19. The reagent of 19.IL-16 gene polymorphics site rs3926278 is preparing detection or auxiliary detection, examination or prediction primary Application in the product of biliar cholangitis, rs3926278 sequences as shown in the SEQ ID NO.4 in sequence table, wherein, monokaryon Thuja acid n is higher than allele C for the risk of carrier's primary biliary cholangitis of G.
20. The reagent of 20.IL-16 gene polymorphics site rs3926279 is preparing detection or auxiliary detection, examination or prediction primary Application in the product of biliar cholangitis, rs3926279 sequences as shown in the SEQ ID NO.4 in sequence table, wherein, monokaryon Thuja acid n is higher than allele A for the risk of carrier's primary biliary cholangitis of G.
21. The reagent of 21.IL-16 gene polymorphics site rs17875542 is preparing detection or auxiliary detection, examination or prediction primary Application in the product of biliar cholangitis, rs17875542 sequences as shown in the SEQ ID NO.4 in sequence table, wherein, it is single Nucleotides n is higher than allele G for the risk of carrier's primary biliary cholangitis of C.
22. The reagent of 22.IL-16 gene polymorphics site rs17875543 is preparing detection or auxiliary detection, examination or prediction primary Application in the product of biliar cholangitis, rs17875543 sequences as shown in the SEQ ID NO.4 in sequence table, wherein, it is single Nucleotides n is higher than allele C for the risk of carrier's primary biliary cholangitis of T.

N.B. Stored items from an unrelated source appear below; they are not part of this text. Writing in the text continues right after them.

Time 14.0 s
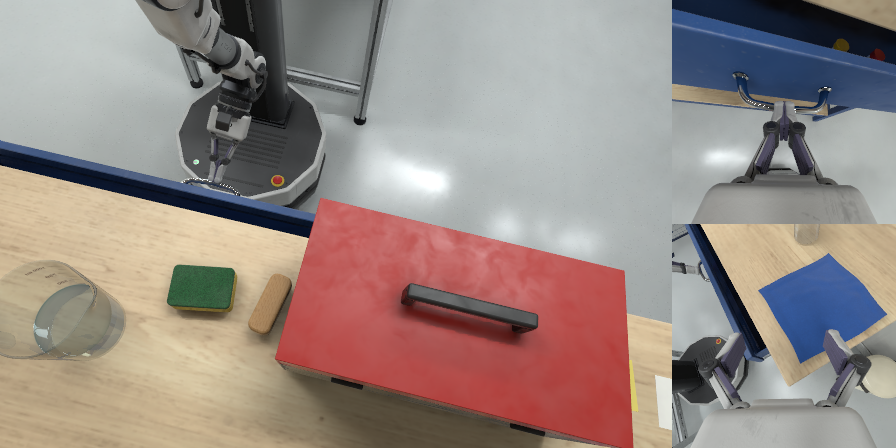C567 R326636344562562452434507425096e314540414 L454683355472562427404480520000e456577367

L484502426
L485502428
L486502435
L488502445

23. The reagent of 23.IL-16 gene polymorphics site rs7166271 is preparing detection or auxiliary detection, examination or prediction primary Application in the product of biliar cholangitis, rs7166271 sequences as shown in the SEQ ID NO.4 in sequence table, wherein, monokaryon Thuja acid n is higher than allele C for the risk of carrier's primary biliary cholangitis of T.

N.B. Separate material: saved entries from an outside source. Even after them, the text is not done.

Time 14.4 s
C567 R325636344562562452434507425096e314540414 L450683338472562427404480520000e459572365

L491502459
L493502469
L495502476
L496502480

24. The reagent of 24.IL-16 gene polymorphics site rs11325 is preparing detection or auxiliary detection, examination or prediction primary courage Application in the product of juice cholangitis, rs11325 sequences as shown in the SEQ ID NO.7 in sequence table, wherein, mononucleotide N is higher than allele G for the risk of carrier's primary biliary cholangitis of T.
25. The reagent of 25.IL-16 gene polymorphics site rs4778640 is preparing detection or auxiliary detection, examination or prediction primary Application in the product of biliar cholangitis, rs4778640 sequences as shown in the SEQ ID NO.8 in sequence table, wherein, monokaryon Thuja acid n is higher than allele A for the risk of carrier's primary biliary cholangitis of G.
26. Applications of 26. IL-16 in PBC animal models are prepared.
27. Applications of 27. IL-16 in terms of PBC medicines are prepared.